Terwijl in 2023 het daadwerkelijke aantal werknemersbanen nog groeide met 116.000, liep het aangekondigde baanverlies op van per saldo een kleine 3000 banen in 2022 naar ongeveer 13.500 banen in 2023, het hoogste aantal sinds 2011. Deze aankondigingen van herstructureringen uit 2023 zijn relevant voor de verwachting over de ontwikkelingen in 2024, omdat het vaak (en voornamelijk bij reorganisaties) even duurt totdat aankondigingen zich in daadwerkelijke verliezen aan arbeidsplekken vertalen. De verslechtering hiervan suggereert dus neerwaartse druk op de werkgelegenheidsontwikkeling voor dit jaar.

Reorganisaties belangrijkste oorzaak van baanverlies

Structureel zijn reorganisaties veruit de belangrijkste oorzaak waarom bedrijven baanverliezen aankondigen. Reorganisaties verklaren in 2022-2023 bijna driekwart van de te schrappen banen. Faillissementen (9%) of locatiesluitingen (8%) volgen als andere belangrijke oorzaken. Fusies en overnames (5%), offshoren in/uitbesteden naar het buitenland (4%) en uitbesteden in eigen land (1%) zijn minder vaak de aanleiding.

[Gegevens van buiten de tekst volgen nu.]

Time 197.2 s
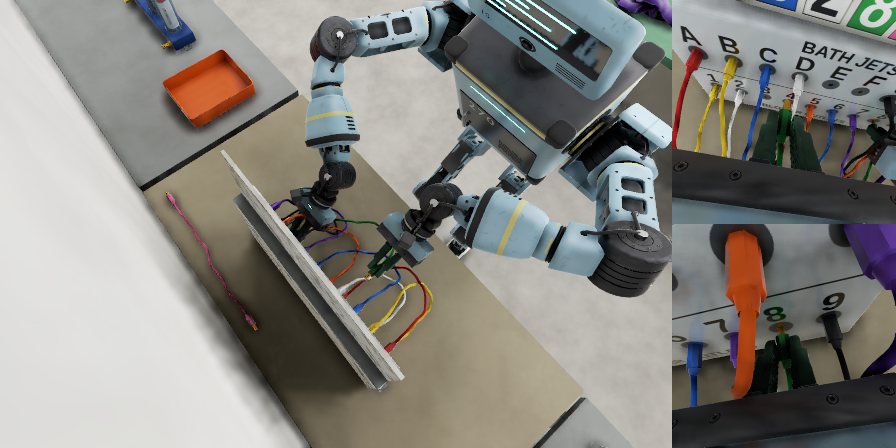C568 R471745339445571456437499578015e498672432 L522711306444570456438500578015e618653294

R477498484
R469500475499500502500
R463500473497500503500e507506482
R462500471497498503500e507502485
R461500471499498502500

Ook in 2023 blijkt dat reorganisaties (met ruim de helft) de belangrijkste oorzaak van het aangekondigde verlies aan banen zijn. Wat volgens ING echter vooral opvalt, is dat vorig jaar het aandeel (en aantal) aangekondigde baanbeëindigingen als gevolg van bedrijfs- of locatiesluitingen (46%) een stuk hoger was dan gebruikelijk (17%): het ging hierbij om bijna 6200 banen.

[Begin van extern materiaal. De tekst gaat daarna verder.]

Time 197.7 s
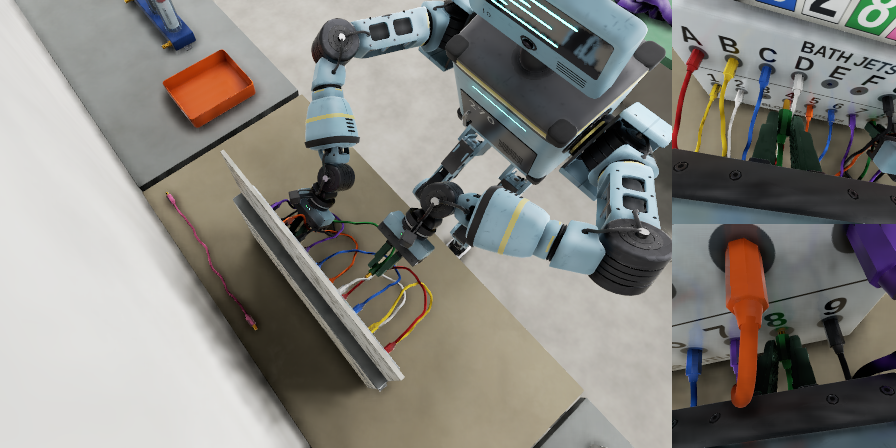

Langjarig lijkt er volgens ING samenhang te zijn tussen het aantal bedrijven met 50 of meer werknemers dat wordt beëindigd en het aantal aangekondigde geschrapte banen. Beide zijn in 2023 een stuk negatiever dan in 2022. Zo lijkt ook het verdwijnen van een aantal (middel)grote bedrijven (of hun locaties) nu dus wat meer banen te gaan kosten.

Vooral in industrie en detailhandel baanverliezen aangekondigd

In 2023 zijn vooral baanverliezen aangekondigd in de verwerkende industrie (58% van het totaal van dat jaar) en in de detailhandel (33%). Sinds het begin van de tijdreeks (in 2002) is de omvang van het aangekondigde baanverlies door de industrie in geen enkel jaar zo groot geweest als in 2023: ruim 7500, ongeveer 1 procent van het aantal werknemersbanen in de sector. Dit komt waarschijnlijk door een combinatie van hoge energiekosten, overcapaciteit na de goederenhausse tijdens corona en algehele verslechtering van de wereldhandel in 2023.

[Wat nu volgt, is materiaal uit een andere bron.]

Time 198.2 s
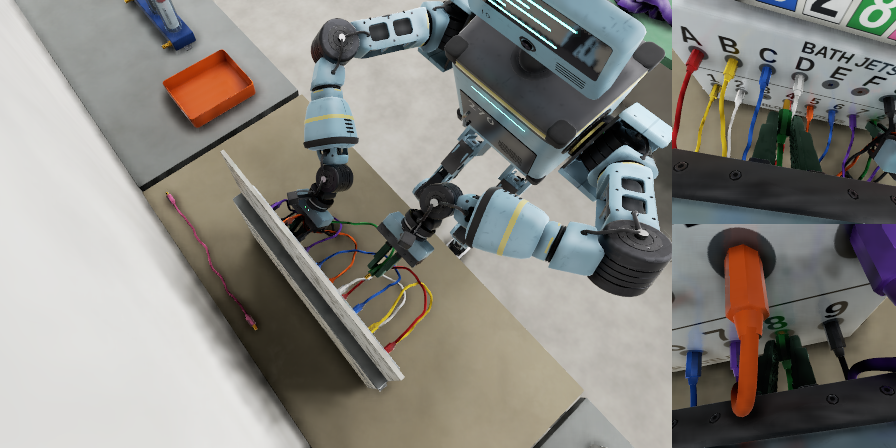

Binnen de industrie was vooral sprake van aangekondigde baanverliezen als gevolg van met name faillissementen (1120 banen) en reorganisaties (6550 banen), terwijl de aangekondigde verliezen in de detailhandel louter door faillissementen (4360 banen) kwamen. In 2023 kwamen er in de industrie per saldo nog 14.000 werknemersbanen bij, maar gezien de aankondigingen lijkt er voor 2024 nu dus meer kans op een daling. Bovendien kwamen de eerste aankondigingen van baanverliezen uit 2024 ook vooral van de verwerkende industrie, waardoor er volgens ING voorlopig sprake lijkt van een voortzetting van de ontwikkeling van 2023.

Grootbedrijf meest pessimistisch

Gekeken naar de omvang van bedrijven, blijkt het pessimisme over de ontwikkeling van het personeelsbestand vooral bij bedrijven met 250 of meer personeelsleden (het ‘grootbedrijf’) te zitten. Dit signaal van het grootbedrijf betekent niet dat iedereen voor zijn baan moet vrezen, maar het kan wel een indicatie zijn dat de arbeidsmarkt gedurende 2024 iets minder krap wordt. Van ‘erg krap’ naar ‘krap’, is de verwachting van ING dan ook.